8. The infrastructure network resilience assessment method based on a three-phase dynamic mechanism according to claim 7, characterized in that: In step 4, for networks in the linear or complex phases, optimization is performed based on the diagnostic results using a loop-aware strategy, driving them to transition to the diaphragmatic phase and anchoring them to [the target area]. The specific feature region is: by mining key node pairs that can close long chains and form stable triangular or quadrilateral cycle structures, the squeeze constraint is removed, thereby reducing the normalized second moment of finite connected groups. This increases the size of the mesoscopic interconnects, thereby significantly reducing the mesoscopic strength exponent, driving the network to transition from the linear / composite phase to the backbone phase, and ultimately anchoring it in the [unclear context]. Feature region.

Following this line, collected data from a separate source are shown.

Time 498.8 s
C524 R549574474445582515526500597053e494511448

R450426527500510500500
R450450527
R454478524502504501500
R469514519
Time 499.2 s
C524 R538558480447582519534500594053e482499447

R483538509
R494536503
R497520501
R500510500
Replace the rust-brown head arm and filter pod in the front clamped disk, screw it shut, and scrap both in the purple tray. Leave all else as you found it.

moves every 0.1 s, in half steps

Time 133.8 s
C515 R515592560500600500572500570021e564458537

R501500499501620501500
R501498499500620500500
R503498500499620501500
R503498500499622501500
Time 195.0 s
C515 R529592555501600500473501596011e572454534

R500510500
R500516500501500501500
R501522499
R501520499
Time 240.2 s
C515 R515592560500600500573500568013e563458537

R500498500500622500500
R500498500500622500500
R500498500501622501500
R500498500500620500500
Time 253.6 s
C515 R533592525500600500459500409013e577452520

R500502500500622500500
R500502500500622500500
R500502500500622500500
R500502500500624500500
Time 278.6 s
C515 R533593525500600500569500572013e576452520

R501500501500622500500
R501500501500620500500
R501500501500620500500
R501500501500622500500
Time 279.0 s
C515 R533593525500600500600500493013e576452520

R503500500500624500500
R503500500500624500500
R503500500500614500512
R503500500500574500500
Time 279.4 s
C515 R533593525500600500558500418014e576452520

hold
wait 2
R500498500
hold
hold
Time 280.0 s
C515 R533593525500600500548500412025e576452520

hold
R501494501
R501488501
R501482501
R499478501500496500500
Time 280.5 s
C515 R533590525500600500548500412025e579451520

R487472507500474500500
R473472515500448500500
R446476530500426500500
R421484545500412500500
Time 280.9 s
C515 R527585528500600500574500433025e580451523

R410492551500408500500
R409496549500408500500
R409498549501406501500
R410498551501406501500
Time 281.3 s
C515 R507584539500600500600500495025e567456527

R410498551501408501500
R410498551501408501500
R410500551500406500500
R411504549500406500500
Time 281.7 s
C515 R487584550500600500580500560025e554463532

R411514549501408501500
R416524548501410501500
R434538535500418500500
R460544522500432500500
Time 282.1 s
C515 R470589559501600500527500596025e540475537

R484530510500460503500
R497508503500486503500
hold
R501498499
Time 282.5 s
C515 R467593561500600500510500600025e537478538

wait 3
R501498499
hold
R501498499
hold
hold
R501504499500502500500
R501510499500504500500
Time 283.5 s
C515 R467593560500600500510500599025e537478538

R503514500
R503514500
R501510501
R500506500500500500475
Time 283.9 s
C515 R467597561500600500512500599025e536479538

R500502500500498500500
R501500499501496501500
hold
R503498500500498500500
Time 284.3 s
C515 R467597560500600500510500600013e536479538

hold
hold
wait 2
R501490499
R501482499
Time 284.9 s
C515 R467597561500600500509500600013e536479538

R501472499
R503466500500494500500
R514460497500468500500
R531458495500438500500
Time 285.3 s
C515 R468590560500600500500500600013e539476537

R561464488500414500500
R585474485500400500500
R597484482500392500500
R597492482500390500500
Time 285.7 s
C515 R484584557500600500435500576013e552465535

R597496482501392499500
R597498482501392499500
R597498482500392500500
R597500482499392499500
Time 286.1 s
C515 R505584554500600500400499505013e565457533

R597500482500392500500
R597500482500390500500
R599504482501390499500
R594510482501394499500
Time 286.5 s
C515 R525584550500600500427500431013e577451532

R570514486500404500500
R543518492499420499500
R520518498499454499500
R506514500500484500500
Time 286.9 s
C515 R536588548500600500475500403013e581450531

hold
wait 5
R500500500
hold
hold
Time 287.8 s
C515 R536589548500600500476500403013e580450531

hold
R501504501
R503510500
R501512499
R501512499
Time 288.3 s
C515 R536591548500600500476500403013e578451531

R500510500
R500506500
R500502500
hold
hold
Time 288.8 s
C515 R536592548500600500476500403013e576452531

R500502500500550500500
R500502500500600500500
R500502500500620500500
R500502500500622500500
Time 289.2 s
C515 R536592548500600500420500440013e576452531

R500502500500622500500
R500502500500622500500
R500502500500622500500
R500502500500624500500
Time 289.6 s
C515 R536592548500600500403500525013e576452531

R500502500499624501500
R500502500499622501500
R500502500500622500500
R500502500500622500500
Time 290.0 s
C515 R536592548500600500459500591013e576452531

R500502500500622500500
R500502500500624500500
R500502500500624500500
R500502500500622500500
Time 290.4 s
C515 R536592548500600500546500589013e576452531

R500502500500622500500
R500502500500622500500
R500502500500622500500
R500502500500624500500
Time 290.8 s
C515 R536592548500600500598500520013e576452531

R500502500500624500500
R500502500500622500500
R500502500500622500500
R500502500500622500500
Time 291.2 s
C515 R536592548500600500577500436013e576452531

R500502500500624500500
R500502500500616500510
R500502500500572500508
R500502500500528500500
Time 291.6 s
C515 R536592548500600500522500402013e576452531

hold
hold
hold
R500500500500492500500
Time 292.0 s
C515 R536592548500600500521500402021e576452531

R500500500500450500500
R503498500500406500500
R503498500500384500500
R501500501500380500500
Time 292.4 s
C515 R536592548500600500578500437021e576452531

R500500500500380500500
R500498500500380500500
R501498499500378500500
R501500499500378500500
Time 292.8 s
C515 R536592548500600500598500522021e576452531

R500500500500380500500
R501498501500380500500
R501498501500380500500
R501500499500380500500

9. The infrastructure network resilience assessment method based on a three-phase dynamic mechanism according to claim 8, characterized in that: The optimization using the circle-aware strategy specifically involves: In the topology of the infrastructure network obtained from the modeling, two different nodes are randomly selected. and Furthermore, there is no direct edge connection between the two in the current network, so the node pair... As a candidate edge; for candidate edges First determine the node and In the damaged network Determine if the two paths are reachable; if so, calculate the shortest path length. and average clustering coefficient ; If neither can be reached, then a new candidate edge is selected; if the conditions are met... and If the candidate edge meets the condition, it is temporarily added to the edge list. It then checks whether the edge causes a new cycle to form in the network: if a new cycle is formed, the edge is accepted and kept in the network, and the edge count is updated. If no new cycle is formed, discard the candidate edge and resample. This represents the lower bound of the shortest path length for candidate edges. This represents the upper bound of the shortest path length of the candidate edges. This represents the threshold value for the set clustering coefficient; values below this threshold meet the selection criteria.
10. The infrastructure network resilience assessment method based on a three-phase dynamic mechanism according to claim 9, characterized in that: Multi-mode attack scenarios include random edge attacks, random point attacks, and randomness attacks.